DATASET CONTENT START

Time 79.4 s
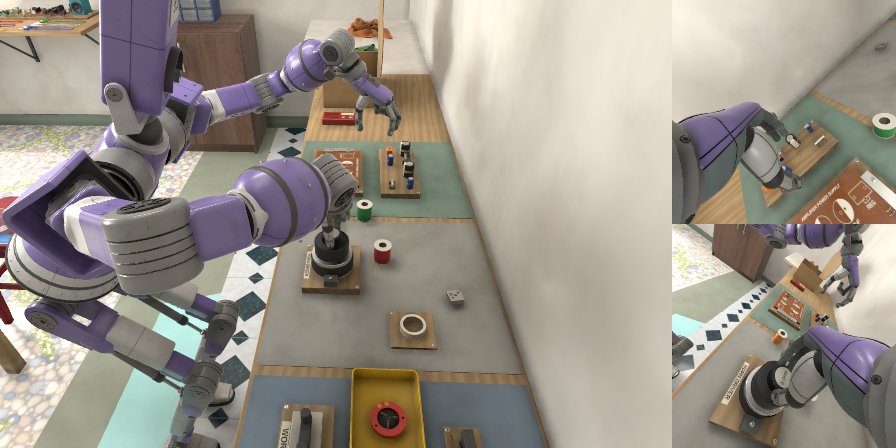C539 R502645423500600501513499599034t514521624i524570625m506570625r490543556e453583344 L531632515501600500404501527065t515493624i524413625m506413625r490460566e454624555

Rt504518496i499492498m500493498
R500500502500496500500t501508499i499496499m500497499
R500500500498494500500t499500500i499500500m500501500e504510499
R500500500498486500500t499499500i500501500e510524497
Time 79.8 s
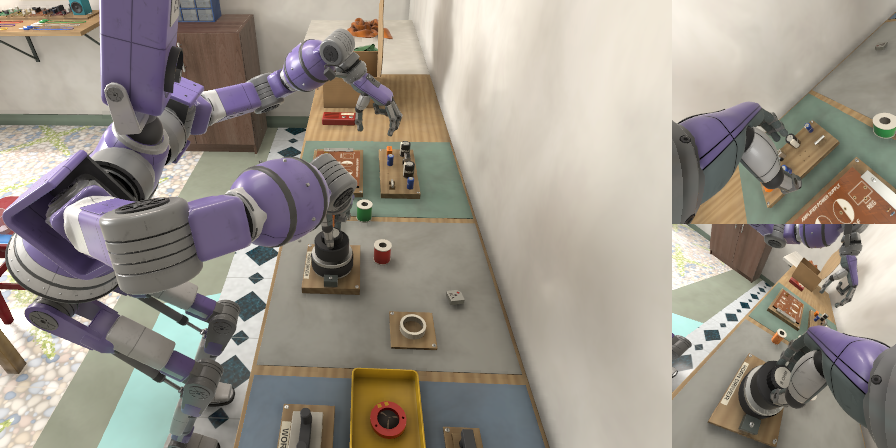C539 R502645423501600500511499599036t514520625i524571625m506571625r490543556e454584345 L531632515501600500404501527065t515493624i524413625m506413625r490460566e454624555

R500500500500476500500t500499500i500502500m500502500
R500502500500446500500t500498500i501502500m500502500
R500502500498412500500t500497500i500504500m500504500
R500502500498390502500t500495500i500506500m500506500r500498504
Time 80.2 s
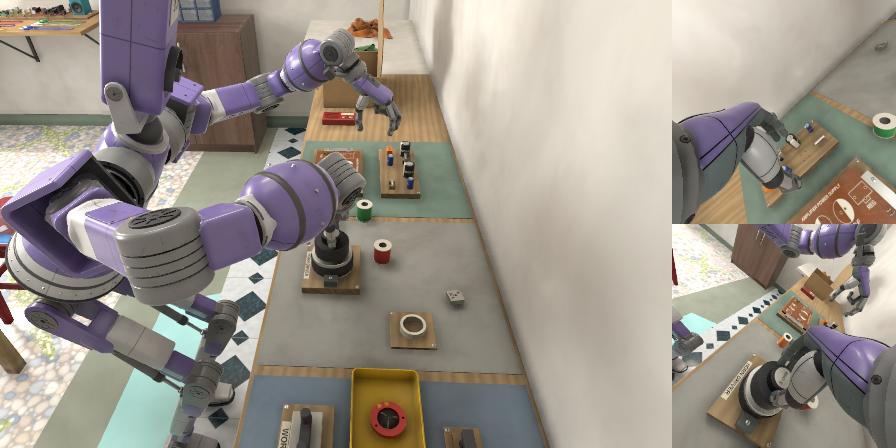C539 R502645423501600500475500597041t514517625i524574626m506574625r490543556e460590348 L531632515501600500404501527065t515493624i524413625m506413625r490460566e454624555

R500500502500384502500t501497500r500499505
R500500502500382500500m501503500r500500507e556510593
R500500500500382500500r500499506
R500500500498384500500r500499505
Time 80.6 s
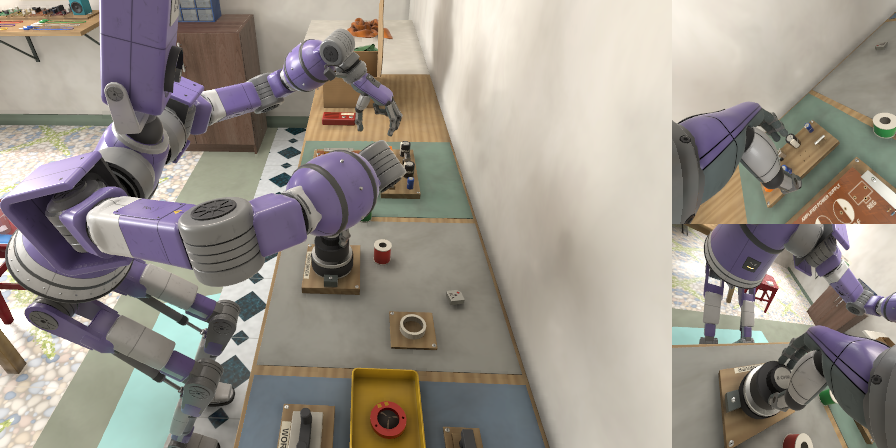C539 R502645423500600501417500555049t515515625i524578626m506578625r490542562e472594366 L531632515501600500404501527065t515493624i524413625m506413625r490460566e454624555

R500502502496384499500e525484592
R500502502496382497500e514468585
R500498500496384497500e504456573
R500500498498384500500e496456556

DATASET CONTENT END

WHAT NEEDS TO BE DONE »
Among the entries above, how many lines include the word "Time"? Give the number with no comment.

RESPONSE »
4